The mind received kaleidoscopic combinations of millions of sensations. Of these, smells were reported to be recognized through a combinatorial coding process, where nerve cells recognized combinations. If a nerve cell had dendritic inputs, identified as A, B, C and so on to Z, it could then fire, when it received inputs at ABC, or DEF. It recognized those combinations. The cell could identify ABC and not ABD. It would be inhibited for ABD. This recognition process was recently reported by science for olfactory neurons. In the experiment scientists reported that even slight changes in chemical structure activated different combinations of receptors. Thus, octanol smelled like oranges, but the similar compound octanoic acid smelled like sweat. A Nobel Prize acknowledged that discovery in 2004.
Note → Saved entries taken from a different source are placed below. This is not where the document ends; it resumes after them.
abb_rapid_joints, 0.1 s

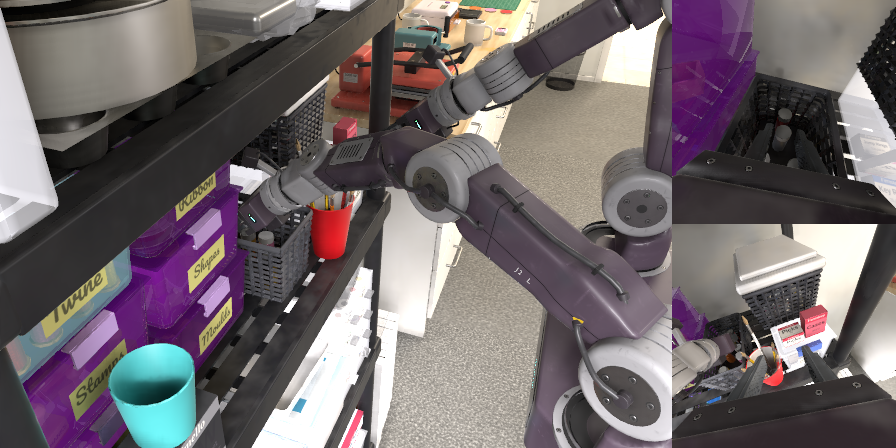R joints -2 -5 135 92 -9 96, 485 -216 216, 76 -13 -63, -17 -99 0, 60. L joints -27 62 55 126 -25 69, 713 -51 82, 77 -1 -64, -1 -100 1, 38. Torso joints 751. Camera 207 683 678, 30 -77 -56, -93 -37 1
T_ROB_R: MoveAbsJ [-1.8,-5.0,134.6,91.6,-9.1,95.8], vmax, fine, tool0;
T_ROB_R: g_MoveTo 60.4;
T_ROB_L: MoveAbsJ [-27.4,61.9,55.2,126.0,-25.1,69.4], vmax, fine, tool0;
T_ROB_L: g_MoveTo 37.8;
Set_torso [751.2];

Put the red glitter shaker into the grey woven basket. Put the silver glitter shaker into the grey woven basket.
Galactic nerve cell memories
Combinatorial codes were extensively used by nature. The four “letters” in the genetic code A, C, G and T were used in combinations for the creation of a nearly infinite number of genetic sequences. ІA discusses the deeper implications of this coding discovery. Animals could differentiate between millions of smells. Dogs could quickly sniff a few footprints of a person and determine accurately which way the person was walking. The animal’s nose could detect the relative odour strength difference between footprints only a few feet apart, to determine the direction of a trail. Smell was identified through remembered combinations. If a nerve cell had just 26 inputs from A to Z, it could receive millions of possible combinations of inputs. The average neuron had thousands of inputs. For ΙA, millions of nerve cells could give the mind galactic memories for combinations, enabling it to recognize subtle patterns in the environment. Each cell could be a single member of a database, eliminating itself (becoming inhibited) for unrecognized combinations of inputs.
Elimination the key
Elimination was the special key, which evaluated vast combinatorial memories. Medical texts reported that the mind had a hierarchy of intelligences, which performed dedicated tasks. For example, there was an association region, which recognized a pair of scissors using the context of its feel. If you injured this region, you could still feel the scissors with your eyes closed, but you would not recognize it as scissors. You still felt the context, but you would not recognize the object. So, intuition could enable nerve cells in association regions to use perception to recognize objects. Medical research reported many such recognition regions.
A pattern recognition algorithm, intuition enabled the finite intelligences in the minds of living things to respond holistically within the 20 millisecond time span. These intelligences acted serially. The first intelligence converted the kaleidoscopic combinations of sensory perceptions from the environment into nerve impulses. The second intelligence recognized these impulses as objects and events. The third intelligence translated the recognized events into feelings. A fourth translated feelings into intelligent drives. Fear triggered an escape drive. A deer bounded away. A bird took flight. A fish swam off. While the activities of running, flying and swimming differed, they achieved the same objective of escaping. Inherited nerve cell memories powered those drives in context.
The mind seamless pattern recognition
Half a second for a 100 billion nerve cells to use context to eliminate irrelevance and deliver motor output. The time between the shadow and the scream. So, from input to output, the mind was a seamless pattern recognition machine, powered by the key secret of intuition contextual elimination, from massive acquired and inherited combinatorial memories in nerve cells.